Sunday, July 24, 2011

High plains?

**Note -- I'll be uploading photos when I can, as the last couple places we've stayed at practice internet throttling. Those who know me know how impatient I can be -- I have no time to wait 10 minutes for one photo to upload. I hope you, my readers, are more patient that I am! When I get them uploaded, I'll add links to this post, and a couple photos.

Over the past few days, we've traveled from Grand Island, Nebraska to Ogden, Utah. The trip from Grand Island to Rawlins was long -- almost nine hours on the road. The combination of nasty winds from the southwest, and a long uphill climb made for a very long day, and very poor gas mileage!

The weather has changed considerably too. The humidity we encountered in Omaha and points east is gone. While that makes heat easier to bear, it does nothing for my sinuses. I know I'm strange, but I find it easier to breathe in humid climes than in our naturally dry climate of the West.

It felt weird to be going across the Continental Divide without huge mountains all around. The divide in Wyoming actually happens in two places because the Great Divide Basin is in the middle. It's actually at about 7000 ft above sea level, but if you were just dropped into Rawlins and told to drive west on I-80, you wouldn't really notice that you were more or less in the middle of the Rocky Mountains...sorta. When I cross the Divide at home, it's usually at Sunshine Village Ski Resort where the Divide chair actually crosses into British Columbia and back into Alberta before reaching the top.

The landscape really is stunning, even if it does seem to go on forever...well, until it hits what you can see of the mountains in the distance. There has been, or still is, a significant amount of oil/gas activity in the area. I took pictures of pumpjacks, oil batteries, and compressor stations along the way. But at the same time, there were a couple huge wind farms! The many windmills looked like an army, all standing at attention facing into the southwest wind, ready to snare the invisible energy. In one case, I was able to snap a picture of a windfarm with an pumpjack in front. A tale of two energies....

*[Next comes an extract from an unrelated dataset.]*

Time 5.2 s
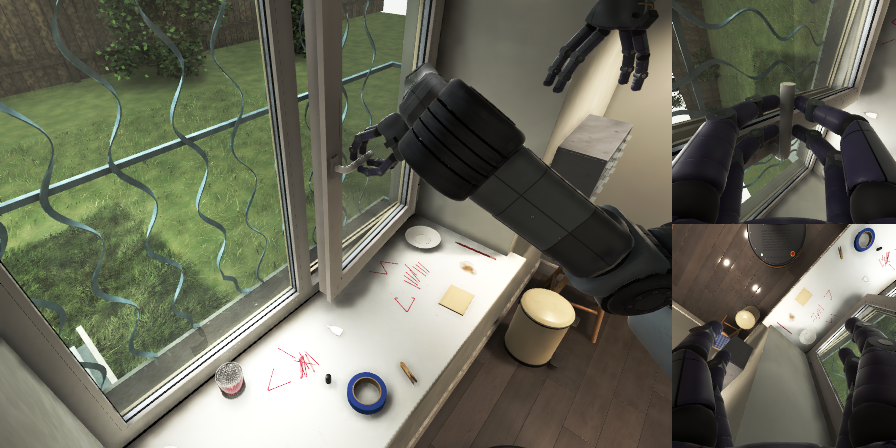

Right around where we crossed into Utah, the landscape changed again. Gone was the high plains, and here was the winding roads through the passes in the mountains, and the long up- and downhill grades to get through those passes. The rock is not the same as the granite we're used to seeing in the Canadian Rockies. Here it's red, and worn in interesting ways, almost looking like desert hoodoos, except it just goes on and on as a wall of rock with hidden valleys that snake away from the roadways.

Travel through one more pass, and there we are, in Ogden. We were early enough in the day to thoroughly enjoy sitting under the awning on a warm afternoon, with a gentle breeze keeping the worst of the 30ish temperatures at bay. A nice swim in the pool in the evening, followed by a spell in the hottub (I want one!), and then to sleep, ready for the next phase of the trip to Caldwell, Idaho.